Developing a Tool for Selection for Medical School

A search for academic and non-academic parameters to predict future medical school performance.

Samenvatting proefschrift Louise C. Urlings-Strop

Erasmus MC, Rotterdam, 10 oktober 2018 
Promotor: Prof. dr. A.P.N. Themmen
Co-promotor: Dr. K.M. Stegers-Jager

Voor de studie geneeskunde melden zich al tientallen jaren meer studenten aan dan er studieplaatsen zijn bij de medische faculteiten. Sinds de jaren ’70 vond in Nederland de verdeling van de studieplekken plaats via een gewogen loting. Eind jaren ’90 ontstond over die loting een publiek debat naar aanleiding van de uitloting tot driemaal toe van een briljante scholiere. Uiteindelijk raakte ook de politiek ervan overtuigd dat naast loting wellicht selectie aan de poort een mogelijkheid biedt studenten te selecteren.
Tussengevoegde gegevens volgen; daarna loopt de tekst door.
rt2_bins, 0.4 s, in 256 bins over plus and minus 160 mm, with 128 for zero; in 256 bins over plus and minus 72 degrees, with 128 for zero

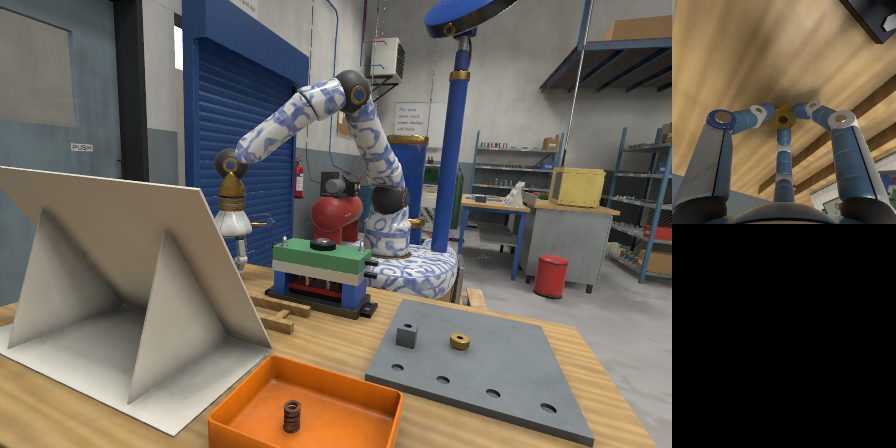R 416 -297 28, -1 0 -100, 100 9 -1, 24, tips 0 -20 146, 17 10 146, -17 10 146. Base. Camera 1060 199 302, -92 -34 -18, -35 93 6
Wereldwijd worden al veel langer studenten geselecteerd voor geneeskunde. Er zijn diverse selectieprocedures ontwikkeld, zoals het afnemen van interviews, het afnemen van toelatings- en persoonlijkheidstesten en diverse testen die de bepaalde gewenste individuele competentie testen. Het bewijs dat deze methoden studenten opleveren die inderdaad beter presteren, laat staan betere, meer professionele artsen is beperkt.

Vanaf 2000 mochten de medische faculteiten in Nederland bij wijze van experiment zelf hun studenten selecteren (de zogenoemde decentrale selectie), naast toelating via de gewogen loting. Dit bood een unieke mogelijkheid om de validiteit van de gekozen selectieprocedure te onderzoeken door de resultaten van de geselecteerde studenten te vergelijken met die van de ingelote studenten waar in dit proefschrift dan ook gebruik van wordt gemaakt.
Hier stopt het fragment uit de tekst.